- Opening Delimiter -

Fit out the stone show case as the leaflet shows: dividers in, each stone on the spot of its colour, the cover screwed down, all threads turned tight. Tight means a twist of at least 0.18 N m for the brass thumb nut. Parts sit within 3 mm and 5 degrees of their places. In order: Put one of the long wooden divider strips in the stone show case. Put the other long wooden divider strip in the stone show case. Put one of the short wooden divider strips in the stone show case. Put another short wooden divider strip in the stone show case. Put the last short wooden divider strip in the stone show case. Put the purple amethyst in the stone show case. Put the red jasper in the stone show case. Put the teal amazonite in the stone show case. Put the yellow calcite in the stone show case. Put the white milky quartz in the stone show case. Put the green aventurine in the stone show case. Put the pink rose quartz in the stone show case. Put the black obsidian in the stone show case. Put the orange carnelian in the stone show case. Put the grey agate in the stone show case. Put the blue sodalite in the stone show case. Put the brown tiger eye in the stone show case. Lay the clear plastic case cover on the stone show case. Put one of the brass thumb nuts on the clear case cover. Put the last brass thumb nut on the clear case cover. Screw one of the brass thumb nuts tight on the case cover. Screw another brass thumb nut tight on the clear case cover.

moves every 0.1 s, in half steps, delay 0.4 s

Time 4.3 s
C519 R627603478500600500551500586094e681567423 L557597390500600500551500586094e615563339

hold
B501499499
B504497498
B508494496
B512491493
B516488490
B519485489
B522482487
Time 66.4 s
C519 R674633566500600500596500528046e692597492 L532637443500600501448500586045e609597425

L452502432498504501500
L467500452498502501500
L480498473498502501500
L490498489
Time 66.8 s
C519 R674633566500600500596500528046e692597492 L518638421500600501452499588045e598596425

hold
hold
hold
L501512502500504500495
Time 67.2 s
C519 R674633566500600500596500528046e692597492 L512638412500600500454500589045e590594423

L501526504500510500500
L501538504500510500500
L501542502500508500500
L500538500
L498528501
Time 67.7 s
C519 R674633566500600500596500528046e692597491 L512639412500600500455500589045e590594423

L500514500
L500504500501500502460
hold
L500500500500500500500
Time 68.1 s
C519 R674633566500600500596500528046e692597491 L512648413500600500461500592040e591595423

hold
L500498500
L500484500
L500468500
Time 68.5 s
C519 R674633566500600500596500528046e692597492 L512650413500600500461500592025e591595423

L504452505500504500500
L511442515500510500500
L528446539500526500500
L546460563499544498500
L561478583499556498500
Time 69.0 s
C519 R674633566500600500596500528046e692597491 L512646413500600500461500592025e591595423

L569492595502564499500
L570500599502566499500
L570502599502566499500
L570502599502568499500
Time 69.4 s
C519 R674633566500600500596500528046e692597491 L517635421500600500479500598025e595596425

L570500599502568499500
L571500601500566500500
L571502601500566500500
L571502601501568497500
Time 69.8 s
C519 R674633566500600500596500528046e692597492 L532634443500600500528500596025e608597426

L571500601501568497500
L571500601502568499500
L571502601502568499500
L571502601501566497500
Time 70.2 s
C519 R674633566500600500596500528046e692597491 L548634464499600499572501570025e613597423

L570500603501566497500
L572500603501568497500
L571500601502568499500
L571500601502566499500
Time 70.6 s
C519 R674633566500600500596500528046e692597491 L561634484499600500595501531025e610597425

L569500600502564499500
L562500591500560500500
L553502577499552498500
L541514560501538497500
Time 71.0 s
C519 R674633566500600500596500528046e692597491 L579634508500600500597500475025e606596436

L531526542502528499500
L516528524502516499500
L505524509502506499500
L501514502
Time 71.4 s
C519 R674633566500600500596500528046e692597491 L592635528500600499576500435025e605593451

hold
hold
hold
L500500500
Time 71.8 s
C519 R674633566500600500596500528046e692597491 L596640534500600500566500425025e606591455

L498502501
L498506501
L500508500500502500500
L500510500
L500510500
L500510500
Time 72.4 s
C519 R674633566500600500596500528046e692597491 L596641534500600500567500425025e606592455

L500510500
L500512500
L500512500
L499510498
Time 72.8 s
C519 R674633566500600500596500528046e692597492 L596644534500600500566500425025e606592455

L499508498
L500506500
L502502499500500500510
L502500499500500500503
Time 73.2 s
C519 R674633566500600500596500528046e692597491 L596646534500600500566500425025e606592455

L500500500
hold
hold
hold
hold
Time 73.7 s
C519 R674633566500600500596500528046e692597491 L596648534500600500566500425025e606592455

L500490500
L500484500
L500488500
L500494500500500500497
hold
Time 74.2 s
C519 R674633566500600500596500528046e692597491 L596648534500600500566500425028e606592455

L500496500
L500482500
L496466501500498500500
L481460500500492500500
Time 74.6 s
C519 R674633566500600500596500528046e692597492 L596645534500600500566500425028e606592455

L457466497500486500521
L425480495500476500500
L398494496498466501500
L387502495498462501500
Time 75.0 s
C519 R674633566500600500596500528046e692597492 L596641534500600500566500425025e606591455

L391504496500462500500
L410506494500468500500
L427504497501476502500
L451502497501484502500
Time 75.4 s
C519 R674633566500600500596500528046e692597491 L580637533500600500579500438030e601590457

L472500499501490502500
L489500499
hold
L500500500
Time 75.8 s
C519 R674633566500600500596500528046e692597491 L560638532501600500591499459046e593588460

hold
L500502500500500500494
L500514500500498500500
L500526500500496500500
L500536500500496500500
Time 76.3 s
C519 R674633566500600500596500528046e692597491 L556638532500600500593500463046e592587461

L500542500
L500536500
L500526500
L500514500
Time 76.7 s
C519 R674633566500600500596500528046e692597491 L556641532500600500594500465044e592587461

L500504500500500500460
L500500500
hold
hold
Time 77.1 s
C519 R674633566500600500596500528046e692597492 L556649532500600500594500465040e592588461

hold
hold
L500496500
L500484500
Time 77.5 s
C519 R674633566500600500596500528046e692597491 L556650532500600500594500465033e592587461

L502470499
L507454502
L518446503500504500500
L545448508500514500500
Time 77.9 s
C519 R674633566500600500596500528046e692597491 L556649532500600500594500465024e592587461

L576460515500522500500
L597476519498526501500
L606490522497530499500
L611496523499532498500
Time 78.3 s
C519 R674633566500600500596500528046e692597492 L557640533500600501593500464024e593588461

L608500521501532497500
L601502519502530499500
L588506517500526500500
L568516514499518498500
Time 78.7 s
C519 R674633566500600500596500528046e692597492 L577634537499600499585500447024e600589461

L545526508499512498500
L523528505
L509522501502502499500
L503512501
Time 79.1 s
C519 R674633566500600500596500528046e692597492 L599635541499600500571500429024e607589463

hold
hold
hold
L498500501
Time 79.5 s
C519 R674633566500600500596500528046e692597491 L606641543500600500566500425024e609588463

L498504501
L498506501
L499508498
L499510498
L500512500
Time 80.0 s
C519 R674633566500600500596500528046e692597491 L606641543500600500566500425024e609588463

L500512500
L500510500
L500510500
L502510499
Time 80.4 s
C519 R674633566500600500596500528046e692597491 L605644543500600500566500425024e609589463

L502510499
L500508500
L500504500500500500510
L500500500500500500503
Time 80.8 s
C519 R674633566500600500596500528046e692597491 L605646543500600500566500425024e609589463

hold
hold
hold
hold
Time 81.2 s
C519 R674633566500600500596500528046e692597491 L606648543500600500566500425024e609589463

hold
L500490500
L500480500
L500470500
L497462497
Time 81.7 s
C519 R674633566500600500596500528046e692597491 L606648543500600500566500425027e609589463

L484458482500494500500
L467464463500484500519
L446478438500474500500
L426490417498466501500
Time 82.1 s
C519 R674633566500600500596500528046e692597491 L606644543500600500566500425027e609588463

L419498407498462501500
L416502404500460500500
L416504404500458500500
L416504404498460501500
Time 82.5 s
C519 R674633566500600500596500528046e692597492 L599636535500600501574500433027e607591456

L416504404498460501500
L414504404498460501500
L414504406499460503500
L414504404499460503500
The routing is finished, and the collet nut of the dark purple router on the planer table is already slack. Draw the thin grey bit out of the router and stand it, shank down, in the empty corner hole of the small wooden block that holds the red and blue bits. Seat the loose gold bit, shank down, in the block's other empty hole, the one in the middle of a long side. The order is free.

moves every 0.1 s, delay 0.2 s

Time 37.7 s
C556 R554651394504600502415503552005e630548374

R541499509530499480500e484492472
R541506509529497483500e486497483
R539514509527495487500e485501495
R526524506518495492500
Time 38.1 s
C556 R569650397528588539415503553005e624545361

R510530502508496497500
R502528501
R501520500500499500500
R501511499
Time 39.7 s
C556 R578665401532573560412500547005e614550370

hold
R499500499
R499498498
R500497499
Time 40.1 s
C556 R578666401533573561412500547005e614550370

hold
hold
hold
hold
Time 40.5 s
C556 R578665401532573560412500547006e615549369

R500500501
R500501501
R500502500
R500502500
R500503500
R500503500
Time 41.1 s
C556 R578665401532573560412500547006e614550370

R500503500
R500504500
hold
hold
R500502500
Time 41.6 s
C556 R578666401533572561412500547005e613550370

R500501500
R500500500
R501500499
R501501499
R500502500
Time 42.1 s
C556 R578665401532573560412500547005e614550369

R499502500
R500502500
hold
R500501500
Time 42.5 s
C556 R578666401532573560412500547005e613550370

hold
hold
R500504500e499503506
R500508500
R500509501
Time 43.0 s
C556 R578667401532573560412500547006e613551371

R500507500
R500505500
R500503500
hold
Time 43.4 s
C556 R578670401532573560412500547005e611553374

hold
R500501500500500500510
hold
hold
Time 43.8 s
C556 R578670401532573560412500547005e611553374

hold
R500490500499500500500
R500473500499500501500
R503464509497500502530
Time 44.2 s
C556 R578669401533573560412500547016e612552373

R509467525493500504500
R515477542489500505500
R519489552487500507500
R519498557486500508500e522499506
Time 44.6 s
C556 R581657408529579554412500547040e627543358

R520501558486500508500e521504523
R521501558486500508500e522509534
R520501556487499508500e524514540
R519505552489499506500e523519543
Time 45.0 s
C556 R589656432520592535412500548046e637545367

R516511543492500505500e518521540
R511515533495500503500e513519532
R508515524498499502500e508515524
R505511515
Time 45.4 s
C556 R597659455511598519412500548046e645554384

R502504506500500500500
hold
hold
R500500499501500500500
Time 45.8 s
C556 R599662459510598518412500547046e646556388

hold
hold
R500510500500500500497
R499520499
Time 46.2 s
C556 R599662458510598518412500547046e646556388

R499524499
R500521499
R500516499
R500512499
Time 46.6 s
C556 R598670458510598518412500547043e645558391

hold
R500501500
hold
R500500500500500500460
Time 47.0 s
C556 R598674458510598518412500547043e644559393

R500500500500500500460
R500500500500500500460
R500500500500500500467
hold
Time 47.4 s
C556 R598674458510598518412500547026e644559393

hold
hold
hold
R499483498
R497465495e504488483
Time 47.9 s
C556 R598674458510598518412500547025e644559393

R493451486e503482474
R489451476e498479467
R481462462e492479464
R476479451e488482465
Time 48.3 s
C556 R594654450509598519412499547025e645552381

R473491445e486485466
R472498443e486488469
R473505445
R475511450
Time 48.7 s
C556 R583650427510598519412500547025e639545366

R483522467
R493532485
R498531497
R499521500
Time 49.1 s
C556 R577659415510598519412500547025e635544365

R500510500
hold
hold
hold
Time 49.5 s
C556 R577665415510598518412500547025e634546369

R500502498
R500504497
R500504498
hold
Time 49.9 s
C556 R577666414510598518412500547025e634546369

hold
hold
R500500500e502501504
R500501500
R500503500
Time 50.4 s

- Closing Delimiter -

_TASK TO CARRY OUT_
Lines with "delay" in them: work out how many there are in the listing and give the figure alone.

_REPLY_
2